Dr Fernando finds it “interesting” that my review contains a description of just “one randomised controlled trial”, ignoring the fact that to date only one such trial has been published. A previous review,7 which employed meta-analysis (Dr Fernando’s apparent favoured method), found the trial in question to be of limited value, and the reasons are reported in my review. Despite that, Dr Fernando asserts that my review somehow pre-emptively “discredited” that study. The claim is untrue, not least because the misattributed term, “discredited”, appears nowhere in my review. However, in the manner he himself suggests, the false claim raises questions about what his “motives” might be. Were Dr Fernando genuinely committed to meaningful discussion, direct engagement with the substance of the “message” (i.e., the scientific challenges of the topic before us) rather than irrelevant barbed comment aimed at the “messenger”, might have proved more constructive.

References
1. Fernando S. Bias in reporting. Evid Based Med 2020. Available: https://ebm.bmj.com/content/early/2020/09/01/bmjebm-2020-111432.responses.
2. James JE. Maternal caffeine consumption and pregnancy outcomes: A narrative review with implications for advice to mothers and mothers-to-be. Evid Based Med 2020;25. Available: doi.org/10.1136/bmjebm-2020-111432.

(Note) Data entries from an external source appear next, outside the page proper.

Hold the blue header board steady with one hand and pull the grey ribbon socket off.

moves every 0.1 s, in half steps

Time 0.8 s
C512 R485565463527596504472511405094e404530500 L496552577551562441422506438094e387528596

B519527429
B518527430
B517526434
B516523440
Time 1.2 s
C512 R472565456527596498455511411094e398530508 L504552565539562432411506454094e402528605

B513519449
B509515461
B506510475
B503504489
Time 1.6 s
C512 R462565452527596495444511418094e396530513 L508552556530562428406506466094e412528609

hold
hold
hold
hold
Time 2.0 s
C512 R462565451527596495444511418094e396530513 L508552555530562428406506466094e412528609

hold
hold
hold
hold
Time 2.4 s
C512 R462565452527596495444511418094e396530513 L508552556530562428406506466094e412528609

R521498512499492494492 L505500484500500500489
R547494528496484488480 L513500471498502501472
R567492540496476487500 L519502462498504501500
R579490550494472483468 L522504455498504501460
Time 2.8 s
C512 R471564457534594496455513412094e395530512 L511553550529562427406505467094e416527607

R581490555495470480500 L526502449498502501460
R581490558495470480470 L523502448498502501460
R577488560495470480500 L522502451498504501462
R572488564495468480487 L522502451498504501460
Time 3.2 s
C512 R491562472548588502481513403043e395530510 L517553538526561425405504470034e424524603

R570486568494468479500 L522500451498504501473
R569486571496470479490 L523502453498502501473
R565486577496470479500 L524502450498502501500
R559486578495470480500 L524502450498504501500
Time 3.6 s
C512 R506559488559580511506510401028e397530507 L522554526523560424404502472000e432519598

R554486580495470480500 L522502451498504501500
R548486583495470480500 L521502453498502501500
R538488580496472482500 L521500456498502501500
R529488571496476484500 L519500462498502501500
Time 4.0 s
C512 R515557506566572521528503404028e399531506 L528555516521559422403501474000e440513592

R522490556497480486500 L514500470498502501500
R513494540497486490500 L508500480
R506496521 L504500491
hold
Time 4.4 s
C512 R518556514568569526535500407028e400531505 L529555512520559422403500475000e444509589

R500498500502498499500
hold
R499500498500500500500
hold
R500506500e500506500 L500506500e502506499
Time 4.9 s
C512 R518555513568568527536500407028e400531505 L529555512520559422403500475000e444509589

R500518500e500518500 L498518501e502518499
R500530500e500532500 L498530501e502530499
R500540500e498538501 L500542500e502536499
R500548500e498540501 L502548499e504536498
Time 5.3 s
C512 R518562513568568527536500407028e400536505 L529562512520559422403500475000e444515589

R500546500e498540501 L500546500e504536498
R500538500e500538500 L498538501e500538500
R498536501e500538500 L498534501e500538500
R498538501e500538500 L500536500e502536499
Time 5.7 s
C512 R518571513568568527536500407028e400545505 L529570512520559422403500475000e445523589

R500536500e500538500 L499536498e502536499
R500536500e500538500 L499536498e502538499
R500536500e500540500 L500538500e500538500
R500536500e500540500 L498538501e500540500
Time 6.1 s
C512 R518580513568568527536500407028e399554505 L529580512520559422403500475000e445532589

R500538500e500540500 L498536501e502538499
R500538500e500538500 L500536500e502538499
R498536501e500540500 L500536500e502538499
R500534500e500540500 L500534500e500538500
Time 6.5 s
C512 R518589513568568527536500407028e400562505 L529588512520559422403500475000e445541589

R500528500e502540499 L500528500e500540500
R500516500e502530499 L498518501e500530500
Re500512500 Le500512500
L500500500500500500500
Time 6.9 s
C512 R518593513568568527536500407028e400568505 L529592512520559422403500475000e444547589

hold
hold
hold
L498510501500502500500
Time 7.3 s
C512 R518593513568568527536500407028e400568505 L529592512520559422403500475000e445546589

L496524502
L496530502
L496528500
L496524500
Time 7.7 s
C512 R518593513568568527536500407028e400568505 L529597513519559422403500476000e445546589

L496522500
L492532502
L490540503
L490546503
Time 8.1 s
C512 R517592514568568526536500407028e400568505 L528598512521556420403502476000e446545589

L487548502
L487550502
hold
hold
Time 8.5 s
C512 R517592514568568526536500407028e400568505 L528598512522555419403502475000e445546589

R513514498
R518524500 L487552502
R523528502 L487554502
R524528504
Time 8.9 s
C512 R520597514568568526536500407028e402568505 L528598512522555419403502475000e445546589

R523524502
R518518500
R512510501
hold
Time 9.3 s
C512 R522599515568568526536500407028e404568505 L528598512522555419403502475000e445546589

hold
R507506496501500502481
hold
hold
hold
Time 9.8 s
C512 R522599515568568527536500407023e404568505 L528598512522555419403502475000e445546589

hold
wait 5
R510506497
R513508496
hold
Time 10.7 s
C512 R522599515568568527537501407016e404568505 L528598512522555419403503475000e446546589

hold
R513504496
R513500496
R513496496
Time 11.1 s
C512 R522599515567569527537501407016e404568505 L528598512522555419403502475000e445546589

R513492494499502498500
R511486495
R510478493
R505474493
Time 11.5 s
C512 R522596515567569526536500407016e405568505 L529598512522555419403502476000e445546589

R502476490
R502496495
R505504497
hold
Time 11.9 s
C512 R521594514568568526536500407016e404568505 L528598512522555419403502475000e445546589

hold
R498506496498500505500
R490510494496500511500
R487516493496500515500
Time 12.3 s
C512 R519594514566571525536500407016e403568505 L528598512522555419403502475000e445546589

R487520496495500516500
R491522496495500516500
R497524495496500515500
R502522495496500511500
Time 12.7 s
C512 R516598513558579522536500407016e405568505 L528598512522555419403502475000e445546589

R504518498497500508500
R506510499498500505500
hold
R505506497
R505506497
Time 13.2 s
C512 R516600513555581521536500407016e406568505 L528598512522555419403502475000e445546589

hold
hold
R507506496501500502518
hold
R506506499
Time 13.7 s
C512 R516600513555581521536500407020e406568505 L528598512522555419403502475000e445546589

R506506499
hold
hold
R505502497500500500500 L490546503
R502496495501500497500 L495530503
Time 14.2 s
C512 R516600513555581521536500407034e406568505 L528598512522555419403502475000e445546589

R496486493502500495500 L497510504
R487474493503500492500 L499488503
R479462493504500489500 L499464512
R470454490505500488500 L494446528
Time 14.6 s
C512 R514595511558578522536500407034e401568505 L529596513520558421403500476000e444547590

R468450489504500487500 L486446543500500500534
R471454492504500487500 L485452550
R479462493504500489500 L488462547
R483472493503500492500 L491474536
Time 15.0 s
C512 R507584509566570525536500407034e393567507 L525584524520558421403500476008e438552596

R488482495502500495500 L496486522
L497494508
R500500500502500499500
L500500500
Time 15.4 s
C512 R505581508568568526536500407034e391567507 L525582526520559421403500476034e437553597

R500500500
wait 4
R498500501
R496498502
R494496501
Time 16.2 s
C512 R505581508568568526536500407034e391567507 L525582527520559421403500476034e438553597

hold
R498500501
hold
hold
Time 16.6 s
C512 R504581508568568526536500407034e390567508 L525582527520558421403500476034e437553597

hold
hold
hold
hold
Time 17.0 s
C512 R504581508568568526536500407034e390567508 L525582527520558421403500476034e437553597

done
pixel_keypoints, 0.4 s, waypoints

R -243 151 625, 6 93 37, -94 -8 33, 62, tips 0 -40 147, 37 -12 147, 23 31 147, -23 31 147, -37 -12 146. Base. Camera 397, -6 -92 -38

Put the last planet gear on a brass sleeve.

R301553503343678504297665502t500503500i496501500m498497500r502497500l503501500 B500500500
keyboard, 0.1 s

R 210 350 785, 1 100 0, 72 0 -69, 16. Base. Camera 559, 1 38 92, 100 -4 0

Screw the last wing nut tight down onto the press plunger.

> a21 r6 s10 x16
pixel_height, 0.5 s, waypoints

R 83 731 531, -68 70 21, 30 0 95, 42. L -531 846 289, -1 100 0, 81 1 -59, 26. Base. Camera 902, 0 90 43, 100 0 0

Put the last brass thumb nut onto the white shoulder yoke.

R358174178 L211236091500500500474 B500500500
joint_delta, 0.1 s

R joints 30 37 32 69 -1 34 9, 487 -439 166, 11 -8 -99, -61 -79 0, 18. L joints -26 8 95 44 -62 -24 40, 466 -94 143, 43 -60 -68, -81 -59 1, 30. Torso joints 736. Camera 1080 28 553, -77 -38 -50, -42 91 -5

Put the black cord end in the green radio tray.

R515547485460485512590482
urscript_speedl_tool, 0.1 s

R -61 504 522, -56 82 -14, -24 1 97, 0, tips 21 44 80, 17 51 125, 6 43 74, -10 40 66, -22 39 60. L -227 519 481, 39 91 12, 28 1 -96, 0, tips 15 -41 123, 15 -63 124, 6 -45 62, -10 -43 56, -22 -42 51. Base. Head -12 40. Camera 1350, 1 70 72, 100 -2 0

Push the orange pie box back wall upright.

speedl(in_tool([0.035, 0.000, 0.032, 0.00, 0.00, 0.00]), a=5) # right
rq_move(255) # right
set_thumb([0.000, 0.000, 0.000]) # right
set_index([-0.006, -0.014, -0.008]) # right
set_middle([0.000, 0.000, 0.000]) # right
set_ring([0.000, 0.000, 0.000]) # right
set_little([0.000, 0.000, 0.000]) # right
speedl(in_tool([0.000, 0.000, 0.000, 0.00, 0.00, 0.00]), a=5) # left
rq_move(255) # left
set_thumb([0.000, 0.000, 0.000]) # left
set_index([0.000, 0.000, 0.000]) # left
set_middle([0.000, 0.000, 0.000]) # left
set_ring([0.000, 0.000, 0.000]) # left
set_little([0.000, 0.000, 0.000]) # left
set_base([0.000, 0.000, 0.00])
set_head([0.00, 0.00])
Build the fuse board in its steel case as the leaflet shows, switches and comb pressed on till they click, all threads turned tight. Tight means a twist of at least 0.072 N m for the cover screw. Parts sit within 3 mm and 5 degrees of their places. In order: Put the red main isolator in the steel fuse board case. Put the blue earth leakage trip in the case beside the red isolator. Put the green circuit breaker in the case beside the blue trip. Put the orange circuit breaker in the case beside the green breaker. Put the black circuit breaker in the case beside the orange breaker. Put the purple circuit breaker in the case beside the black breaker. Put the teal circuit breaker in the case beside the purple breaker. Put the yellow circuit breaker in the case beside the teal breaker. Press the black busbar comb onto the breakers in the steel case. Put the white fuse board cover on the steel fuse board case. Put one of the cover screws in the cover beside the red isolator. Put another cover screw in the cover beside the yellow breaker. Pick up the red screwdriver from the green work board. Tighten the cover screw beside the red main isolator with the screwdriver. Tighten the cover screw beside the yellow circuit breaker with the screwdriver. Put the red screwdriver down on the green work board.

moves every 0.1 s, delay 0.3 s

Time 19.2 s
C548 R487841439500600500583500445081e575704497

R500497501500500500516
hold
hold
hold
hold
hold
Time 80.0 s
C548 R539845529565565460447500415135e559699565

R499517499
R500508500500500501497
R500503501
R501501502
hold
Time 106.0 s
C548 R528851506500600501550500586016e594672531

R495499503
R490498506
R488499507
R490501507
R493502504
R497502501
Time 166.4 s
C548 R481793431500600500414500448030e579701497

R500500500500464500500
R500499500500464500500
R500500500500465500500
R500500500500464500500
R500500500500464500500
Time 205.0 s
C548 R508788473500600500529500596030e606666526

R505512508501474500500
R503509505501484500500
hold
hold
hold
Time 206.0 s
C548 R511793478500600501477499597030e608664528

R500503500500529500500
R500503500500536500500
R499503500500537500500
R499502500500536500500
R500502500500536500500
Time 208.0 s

3. James JE. Caffeine and pregnancy: The need for calm reflection. Reply to Murphy et al. Evid Based Med 2020;25.
4. James JE. Caffeine and Pregnancy: Bias? Is the pot calling the kettle black? Reply to O'Connor. Evid Based Med 2020;25.
5. James JE. Caffeine and health. London: Academic Press, 1991.
6. James JE. Understanding caffeine: a biobehavioral analysis. Thousand Oaks, CA: Sage Publications, 1997.
7. Jahanfar S, Jaafar SH. Effects of restricted caffeine intake by mother on fetal, neonatal and pregnancy outcomes. Cochrane Database Syst Rev 2015:CD006965.